I will give my time to my colleague.

11:20 a.m.

Conservative

The Chair Conservative Chris Warkentin

Ms. Hughes.

11:20 a.m.

NDP

Carol Hughes NDP Algoma—Manitoulin—Kapuskasing, ON

Thank you very much.

Minister, budget 2012 committed $27 million over three years to renew the urban aboriginal strategy.
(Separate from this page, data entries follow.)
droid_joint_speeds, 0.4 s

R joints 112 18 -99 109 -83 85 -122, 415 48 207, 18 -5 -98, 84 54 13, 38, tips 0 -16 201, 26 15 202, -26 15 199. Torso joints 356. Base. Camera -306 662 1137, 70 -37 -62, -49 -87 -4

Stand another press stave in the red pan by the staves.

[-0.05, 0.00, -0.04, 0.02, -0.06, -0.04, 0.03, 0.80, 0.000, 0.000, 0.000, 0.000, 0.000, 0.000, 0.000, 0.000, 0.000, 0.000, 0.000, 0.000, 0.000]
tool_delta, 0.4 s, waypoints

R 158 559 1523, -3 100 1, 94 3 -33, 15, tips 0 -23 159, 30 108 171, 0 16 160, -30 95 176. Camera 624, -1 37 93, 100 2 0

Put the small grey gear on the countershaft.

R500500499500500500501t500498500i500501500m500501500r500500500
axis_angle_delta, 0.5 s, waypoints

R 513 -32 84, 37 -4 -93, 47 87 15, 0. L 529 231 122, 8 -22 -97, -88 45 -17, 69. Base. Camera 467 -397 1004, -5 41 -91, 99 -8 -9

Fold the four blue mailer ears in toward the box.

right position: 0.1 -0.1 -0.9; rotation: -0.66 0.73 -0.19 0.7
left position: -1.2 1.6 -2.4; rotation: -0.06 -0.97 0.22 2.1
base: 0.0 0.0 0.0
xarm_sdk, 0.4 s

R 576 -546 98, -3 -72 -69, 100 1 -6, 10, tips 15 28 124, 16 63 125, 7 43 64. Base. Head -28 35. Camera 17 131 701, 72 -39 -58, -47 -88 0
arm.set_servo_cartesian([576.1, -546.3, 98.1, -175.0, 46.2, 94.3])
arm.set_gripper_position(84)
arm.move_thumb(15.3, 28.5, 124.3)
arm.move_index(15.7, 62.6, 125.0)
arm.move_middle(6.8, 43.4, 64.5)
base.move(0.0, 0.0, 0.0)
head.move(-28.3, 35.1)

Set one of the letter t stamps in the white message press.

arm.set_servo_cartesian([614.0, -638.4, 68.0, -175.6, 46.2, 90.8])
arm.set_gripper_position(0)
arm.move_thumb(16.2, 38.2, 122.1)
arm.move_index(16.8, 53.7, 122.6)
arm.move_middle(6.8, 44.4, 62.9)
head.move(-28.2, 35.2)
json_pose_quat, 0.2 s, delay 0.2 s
I'm not going to go into all of those details, but I'm wondering, including in the supplementary estimates, what was the total allocation of the UAS in fiscal year 2012-13, and what is the total allocation for this fiscal year?

11:20 a.m.

Conservative

Bernard Valcourt Conservative Madawaska—Restigouche, NB

UAS? What is that?

11:20 a.m.

NDP

Carol Hughes NDP Algoma—Manitoulin—Kapuskasing, ON

Urban aboriginal strategy.

November 28th, 2013 / 11:20 a.m.

Deputy Minister, Department of Indian Affairs and Northern Development

Michael Wernick

It's $14 million.

11:20 a.m.

NDP

Carol Hughes NDP Algoma—Manitoulin—Kapuskasing, ON

By the time you find your answers...if you don't get a chance to respond right away, you could maybe write to the committee.
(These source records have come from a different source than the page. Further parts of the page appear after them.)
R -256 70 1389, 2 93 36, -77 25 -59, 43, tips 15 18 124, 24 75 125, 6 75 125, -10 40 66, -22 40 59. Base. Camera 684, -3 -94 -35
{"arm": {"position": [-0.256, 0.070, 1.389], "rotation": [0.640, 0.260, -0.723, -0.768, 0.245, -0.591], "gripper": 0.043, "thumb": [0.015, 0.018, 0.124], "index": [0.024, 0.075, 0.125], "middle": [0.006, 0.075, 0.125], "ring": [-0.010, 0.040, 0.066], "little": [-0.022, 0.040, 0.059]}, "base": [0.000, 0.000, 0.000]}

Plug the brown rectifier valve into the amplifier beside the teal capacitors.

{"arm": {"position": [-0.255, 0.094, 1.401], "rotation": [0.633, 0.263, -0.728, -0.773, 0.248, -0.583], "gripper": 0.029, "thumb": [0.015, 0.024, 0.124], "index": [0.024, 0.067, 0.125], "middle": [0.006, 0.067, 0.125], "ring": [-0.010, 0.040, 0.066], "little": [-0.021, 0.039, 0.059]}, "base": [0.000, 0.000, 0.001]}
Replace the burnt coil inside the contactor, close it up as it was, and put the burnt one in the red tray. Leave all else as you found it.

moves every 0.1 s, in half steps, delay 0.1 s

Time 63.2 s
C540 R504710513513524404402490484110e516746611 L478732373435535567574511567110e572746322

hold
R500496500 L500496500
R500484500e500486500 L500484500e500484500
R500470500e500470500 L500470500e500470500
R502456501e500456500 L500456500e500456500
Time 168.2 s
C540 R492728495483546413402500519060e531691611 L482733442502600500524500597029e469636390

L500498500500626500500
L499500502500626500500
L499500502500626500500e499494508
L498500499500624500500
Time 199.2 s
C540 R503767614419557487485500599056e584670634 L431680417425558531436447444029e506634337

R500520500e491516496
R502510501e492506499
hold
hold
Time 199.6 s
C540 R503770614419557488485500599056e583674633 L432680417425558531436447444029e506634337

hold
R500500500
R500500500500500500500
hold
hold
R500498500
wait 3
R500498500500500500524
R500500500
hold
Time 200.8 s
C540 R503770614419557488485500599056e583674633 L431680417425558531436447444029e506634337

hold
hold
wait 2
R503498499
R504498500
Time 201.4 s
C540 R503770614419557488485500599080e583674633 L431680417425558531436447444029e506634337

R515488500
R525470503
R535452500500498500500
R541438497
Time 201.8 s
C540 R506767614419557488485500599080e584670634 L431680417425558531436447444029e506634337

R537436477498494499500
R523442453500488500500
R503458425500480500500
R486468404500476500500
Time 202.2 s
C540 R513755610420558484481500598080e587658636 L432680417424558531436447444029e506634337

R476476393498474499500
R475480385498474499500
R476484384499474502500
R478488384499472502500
Can you also let us know if the current allocation is sufficient to meet the needs of a growing urban aboriginal population? And what specific projects are being supported by the funding allocation in these supplementary estimates?

11:20 a.m.

Deputy Minister, Department of Indian Affairs and Northern Development

Michael Wernick

It's another activity that was renewed in the estimates. I don't have the exact figures, but I think it was close to $14 million a year. We'll fund about 120 projects this year. I can provide you with a list of projects that have been funded.

11:20 a.m.

NDP

Carol Hughes NDP Algoma—Manitoulin—Kapuskasing, ON

Was there a reduction or an increase?